Search code examples
assemblygccclangx86-64addressing-mode

Why do GCC and Clang stop using RIP relative loads for arrays bigger than 16MB?


My understanding is that RIP relative addressing should work for offsets up to 2GB in size, but for some reason GCC (14.2) and Clang (19.1.0) stop using it when grabbing values more than 16MB away.

Given this code:

const int size = 1 << 22;

int small_array[size];

// 6 byte mov
int load_small_arry() {
    return small_array[(sizeof(small_array)/sizeof(int)-1)];
}

int big_array[size + 1];

// 5 byte mov + 6 byte mov in clang
// 9 byte mov in gcc
int load_big_arry() {
    return big_array[(sizeof(big_array)/sizeof(int)-1)];
}

I get this assembly from GCC (see clang results in godbolt link, different but still switches away from rip relative):

load_small_arry():
 mov    eax,DWORD PTR [rip+0x0]        # 6 <load_small_arry()+0x6>
    R_X86_64_PC32 small_array+0xfffff8
 ret
 nop    WORD PTR [rax+rax*1+0x0]
load_big_arry():
 movabs eax,ds:0x0
    R_X86_64_64 big_array+0x1000000
 ret

This is a larger encoding so I'm not sure why it would be preferred.

Godbolt link


Solution

  • The relevant code in GCC is here. It seems it's not really specific to RIP-relative addressing. The more general rule is that GCC assumes a value of the form static_label + constant_offset is encodable as a signed 32-bit immediate only when constant_offset < 16MB. There's a comment:

    For CM_SMALL assume that latest object is 16MB before end of 31bits boundary.
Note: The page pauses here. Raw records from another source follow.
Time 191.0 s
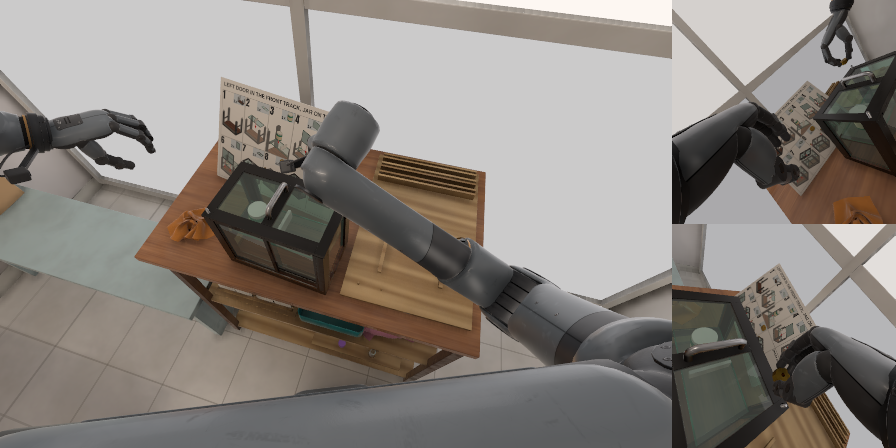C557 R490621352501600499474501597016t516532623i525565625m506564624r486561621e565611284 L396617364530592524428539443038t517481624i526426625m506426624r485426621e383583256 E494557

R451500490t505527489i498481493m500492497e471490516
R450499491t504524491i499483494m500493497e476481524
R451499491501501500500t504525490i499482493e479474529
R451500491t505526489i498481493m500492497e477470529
    It looks like the idea is that they want to support the use of pointers like static_label + constant_offset even when the result exceeds the 2 GB limit. In the small code model, static_label is known to be within that limit, and they assume further that it's at least 16 MB from the end. But if constant_offset is larger than 16 MB, they no longer trust that the result will fit in a signed 32-bit immediate, and fall back to code that doesn't need it to.
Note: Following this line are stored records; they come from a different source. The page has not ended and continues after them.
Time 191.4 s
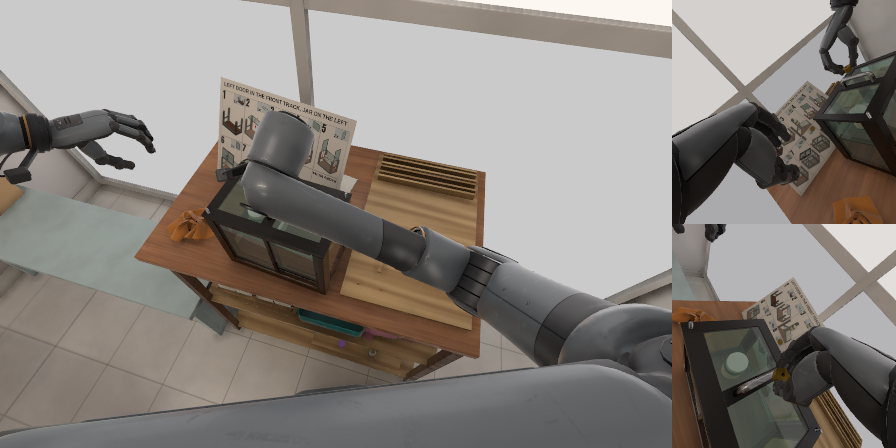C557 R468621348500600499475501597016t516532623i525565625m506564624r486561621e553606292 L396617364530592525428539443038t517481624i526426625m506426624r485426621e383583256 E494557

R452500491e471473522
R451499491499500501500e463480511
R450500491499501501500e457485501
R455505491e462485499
    This situation couldn't arise in well-defined ISO C or C++ code, because you're only allowed to do pointer arithmetic within a single array, and if the array is static, then all of it fits within 2 GB. But maybe they want to support it anyway as an extension of sorts, for compatibility with some code that needs it, or maybe it's permitted in one of the other languages that GCC supports (remember this is in the backend which is used by all the language front-ends).